To hear the 45-year-old singing ventriloquist tell it, until quite recently he was a dummy. He had several puppet masters, but he reserves a special enmity for one in particular. The press—including me—have portrayed his ex-wife as a victim, but Mirage headliner Terry Fator wants us to know otherwise.

“The issues that were happening in my first marriage were happening for years before,” he said last week, more than two years after leaving Melinda, his wife of 18 years. “I mistakenly thought success would fix those issues, and it made them even worse.”

Fator dumped Melinda just as his Mirage residency began and wed his 22-year-old onstage assistant the day after his divorce was finalized in November 2010. In doing so, he seemed to be a walking show-biz cliché, the one in which a new celebrity trades the spouse who stood by in the fallow years for a younger and previously unattainable model.

Now the presumed cad says there was more to it, and in the process he has unraveled the feel-good story that won the hearts of America’s Got Talent viewers as well as the Vegas media. Melinda, a key part of Fator’s lore, was cast as the only one who believed in him and the rock that supported him through years of empty theaters and county fairs.

His new story: Melinda was a self-aggrandizing, hen-pecking control freak who alienated him from his family and refused to bear him children. He remained married because his Christian upbringing prohibited divorce, but once he became successful he also became empowered.

Terry Fator and Taylor Makakoa at Carrot Top's fifth-anniversary celebration at the Luxor on Dec. 20, 2010.

Terry Fator and Taylor Makakoa at Carrot Top's fifth-anniversary celebration at the Luxor on Dec. 20, 2010.

“When I wrote my first book, my ex-wife went through it and got really angry with me because I didn’t give her enough credit for enough stuff, so she edited it,” he said. “When you’re stuck in a marriage ... I was like, ‘Well, I might as well make this look good because I’m unhappy but I’m stuck.’”

Melinda Fator, unsurprisingly, has a different account. While she declined to provide a detailed response, she insisted that she didn’t edit his book for anything other than grammar and spelling, and that an argument over children “never happened.” She said she was unaware of his intense discontent until he demanded a separation.

“He’s playing the victim card, and that’s not right,” she said. “He is trying to play off all of his decisions on everyone else and try to not take responsibility for anything.” (Hear both Fators and judge for yourself on the newest episode of my podcast at thestrippodcast.com.)

Terry Fator cops to some of that, though he only cops to being guilty of permitting it to happen. He complained about being controlled not only by his wife but also by “handlers” who directed his career and the content of his show after his AGT triumph in 2007. He also called himself “too big of a wimp” to assert himself. His handlers, he said, pushed him to do more sexual humor than he was comfortable with and encouraged him to try divisive political jokes in a gambit to be provocative. (He didn’t name anyone, but Fator split with post-AGT manager John McEntee in 2009 and settled with him out of court last fall.)

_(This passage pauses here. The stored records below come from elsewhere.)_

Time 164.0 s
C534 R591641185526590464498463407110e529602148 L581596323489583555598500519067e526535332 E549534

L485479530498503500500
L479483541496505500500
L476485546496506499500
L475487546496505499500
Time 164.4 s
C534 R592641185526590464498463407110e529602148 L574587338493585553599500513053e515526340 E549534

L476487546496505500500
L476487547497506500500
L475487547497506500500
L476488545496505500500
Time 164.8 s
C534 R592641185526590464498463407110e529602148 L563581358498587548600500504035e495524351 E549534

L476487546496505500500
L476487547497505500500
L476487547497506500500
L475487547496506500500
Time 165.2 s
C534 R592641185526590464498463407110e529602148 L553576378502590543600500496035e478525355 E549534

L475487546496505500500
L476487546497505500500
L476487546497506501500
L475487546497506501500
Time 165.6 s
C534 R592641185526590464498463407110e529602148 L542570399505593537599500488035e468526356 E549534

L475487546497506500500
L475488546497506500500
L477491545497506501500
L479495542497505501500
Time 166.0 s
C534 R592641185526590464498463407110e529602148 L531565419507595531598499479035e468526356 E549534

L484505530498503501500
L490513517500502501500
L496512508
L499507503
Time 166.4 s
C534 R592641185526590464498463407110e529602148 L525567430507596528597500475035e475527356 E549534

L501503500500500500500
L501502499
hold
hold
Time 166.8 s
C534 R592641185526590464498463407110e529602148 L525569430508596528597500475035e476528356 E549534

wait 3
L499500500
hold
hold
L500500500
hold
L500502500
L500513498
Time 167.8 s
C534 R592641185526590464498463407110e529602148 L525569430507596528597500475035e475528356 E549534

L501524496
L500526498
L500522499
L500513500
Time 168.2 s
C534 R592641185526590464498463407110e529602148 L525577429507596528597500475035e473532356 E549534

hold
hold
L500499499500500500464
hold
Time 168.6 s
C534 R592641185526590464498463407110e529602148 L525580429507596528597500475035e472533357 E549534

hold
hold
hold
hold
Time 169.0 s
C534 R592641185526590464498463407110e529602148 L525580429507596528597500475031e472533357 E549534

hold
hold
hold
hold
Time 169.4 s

There’s a contradiction, though. Fator claims that his handlers both pushed him to be Vegas-edgy and warned him that leaving Melinda could alienate his fans. You’d think if they wanted him edgy, having him single and cavorting with a young, hot babe would be just the ticket, right?

It’s hard to know what actually happened, especially when Melinda Fator’s response to several accusations was: “He knows the truth; I know the truth; he knows I know the truth. So whatever he chooses to put out there is his business. I’ve never bad-mouthed him in the press. I will not bad-mouth him in the press.”

That certainly is the high road. And to be fair, it must be noted that I spoke with Terry Fator over the phone. It sure sounded like his voice, but I wasn’t there to see whether his lips moved, so who knows?

That’s the trickiest part of interviewing a dummy.